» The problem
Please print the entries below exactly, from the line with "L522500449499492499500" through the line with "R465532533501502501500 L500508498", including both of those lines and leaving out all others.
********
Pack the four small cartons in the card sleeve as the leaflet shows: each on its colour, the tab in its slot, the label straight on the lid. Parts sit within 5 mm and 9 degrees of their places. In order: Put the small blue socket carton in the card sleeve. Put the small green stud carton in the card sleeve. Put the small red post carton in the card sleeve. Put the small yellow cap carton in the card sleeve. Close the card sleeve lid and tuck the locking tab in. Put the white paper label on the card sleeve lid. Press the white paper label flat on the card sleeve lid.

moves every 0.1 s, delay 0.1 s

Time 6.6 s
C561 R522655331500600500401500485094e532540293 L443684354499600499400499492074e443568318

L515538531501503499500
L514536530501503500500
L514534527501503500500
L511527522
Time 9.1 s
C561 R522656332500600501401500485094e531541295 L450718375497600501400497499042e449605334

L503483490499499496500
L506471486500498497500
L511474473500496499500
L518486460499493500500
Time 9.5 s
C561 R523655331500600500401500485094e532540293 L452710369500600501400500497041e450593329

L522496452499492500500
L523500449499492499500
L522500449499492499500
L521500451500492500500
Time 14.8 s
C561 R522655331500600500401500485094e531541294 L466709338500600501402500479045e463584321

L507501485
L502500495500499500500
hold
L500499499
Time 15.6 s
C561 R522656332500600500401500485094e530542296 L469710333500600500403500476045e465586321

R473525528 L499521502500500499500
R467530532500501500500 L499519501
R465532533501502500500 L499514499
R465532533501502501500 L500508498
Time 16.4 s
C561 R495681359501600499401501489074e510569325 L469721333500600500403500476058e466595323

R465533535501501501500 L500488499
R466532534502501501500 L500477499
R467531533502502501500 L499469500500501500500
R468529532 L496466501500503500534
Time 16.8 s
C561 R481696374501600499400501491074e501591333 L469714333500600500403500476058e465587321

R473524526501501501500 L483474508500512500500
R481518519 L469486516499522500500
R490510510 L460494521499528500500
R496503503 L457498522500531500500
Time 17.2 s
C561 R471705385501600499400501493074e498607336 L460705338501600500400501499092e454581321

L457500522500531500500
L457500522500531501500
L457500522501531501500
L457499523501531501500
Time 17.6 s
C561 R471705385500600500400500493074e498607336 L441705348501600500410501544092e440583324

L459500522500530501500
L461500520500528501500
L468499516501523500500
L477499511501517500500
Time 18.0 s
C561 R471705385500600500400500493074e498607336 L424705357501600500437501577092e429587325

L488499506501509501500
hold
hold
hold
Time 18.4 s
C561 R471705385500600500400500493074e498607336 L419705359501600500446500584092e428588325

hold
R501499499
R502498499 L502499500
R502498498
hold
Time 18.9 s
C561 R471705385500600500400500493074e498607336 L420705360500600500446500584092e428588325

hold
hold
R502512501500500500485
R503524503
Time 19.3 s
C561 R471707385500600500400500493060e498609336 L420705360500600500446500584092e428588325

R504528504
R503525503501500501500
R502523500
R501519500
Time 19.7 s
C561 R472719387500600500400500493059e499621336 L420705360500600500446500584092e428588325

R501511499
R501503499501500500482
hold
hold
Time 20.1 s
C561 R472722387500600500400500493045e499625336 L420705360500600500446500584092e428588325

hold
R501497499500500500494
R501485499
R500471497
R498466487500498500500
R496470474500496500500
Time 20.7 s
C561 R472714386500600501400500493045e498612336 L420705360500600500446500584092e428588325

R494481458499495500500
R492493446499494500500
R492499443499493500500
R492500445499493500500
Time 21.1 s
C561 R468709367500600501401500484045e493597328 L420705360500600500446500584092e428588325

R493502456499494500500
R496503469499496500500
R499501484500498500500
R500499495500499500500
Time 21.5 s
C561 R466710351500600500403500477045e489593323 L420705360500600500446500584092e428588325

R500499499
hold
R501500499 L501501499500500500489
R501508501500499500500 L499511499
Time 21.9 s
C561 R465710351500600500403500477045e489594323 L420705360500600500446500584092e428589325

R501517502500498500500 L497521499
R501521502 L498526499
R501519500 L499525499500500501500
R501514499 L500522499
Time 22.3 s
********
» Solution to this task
L522500449499492499500
L521500451500492500500
Time 14.8 s
C561 R522655331500600500401500485094e531541294 L466709338500600501402500479045e463584321

L507501485
L502500495500499500500
hold
L500499499
Time 15.6 s
C561 R522656332500600500401500485094e530542296 L469710333500600500403500476045e465586321

R473525528 L499521502500500499500
R467530532500501500500 L499519501
R465532533501502500500 L499514499
R465532533501502501500 L500508498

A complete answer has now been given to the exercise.